Пожалуй, признаю, что если позволить Уэллсу его «саворит», то он найдёт для него хорошее применение. Если бы я был мальчишкой, когда повесть только появилась, я бы принял его и порадовался ему. Но теперь я не могу его принять. Я — после Уэллса. Критикуем же мы не его, а Рэмера, за использование в данном, намного более позднем времени во многом сходного приёма. Любой, кто касается космических полётов теперь, должен быть намного более убедителен — если действительно убедительная машина в настоящее время возможна».

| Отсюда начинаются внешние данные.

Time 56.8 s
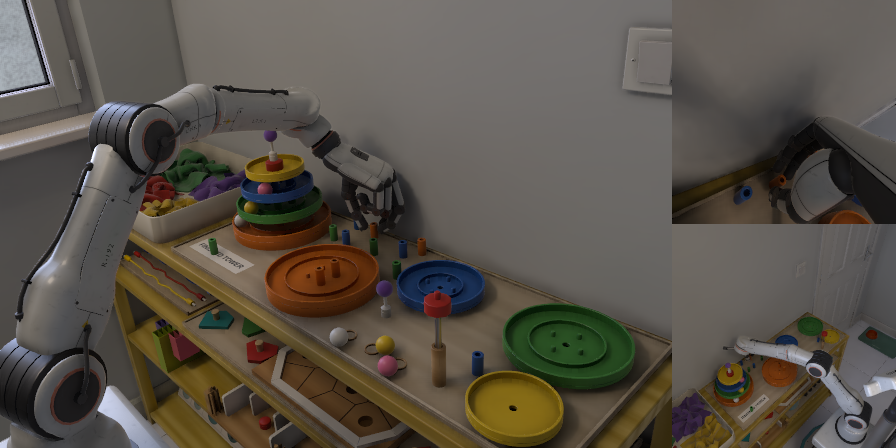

Толкин, в отличие от своего живущего в конце XX в. героя, как раз и «был мальчишкой, когда повесть только появилась», — в 1901 г. ему было девять. И Уэллса он за полёт его фантазии, судя по всему, по-настоящему ценил — и «принимал», и «радовался». Однако ограниченность Уэллса средствами научной фантастики (для самого Уэллса в «научных романах» принципиальная) у Толкина вызывала растущее с годами отторжение и раздражение. Традиция же, созданная Уэллсом, была, на его взгляд, неприемлемой или даже глупой, хотя некоторых научных фантастов, как увидим, Толкин весьма уважал. Здесь мы вновь видим разочарование Толкина приложением большого таланта — и Уэллс оказывается, в принципе, не в самом плохом ряду.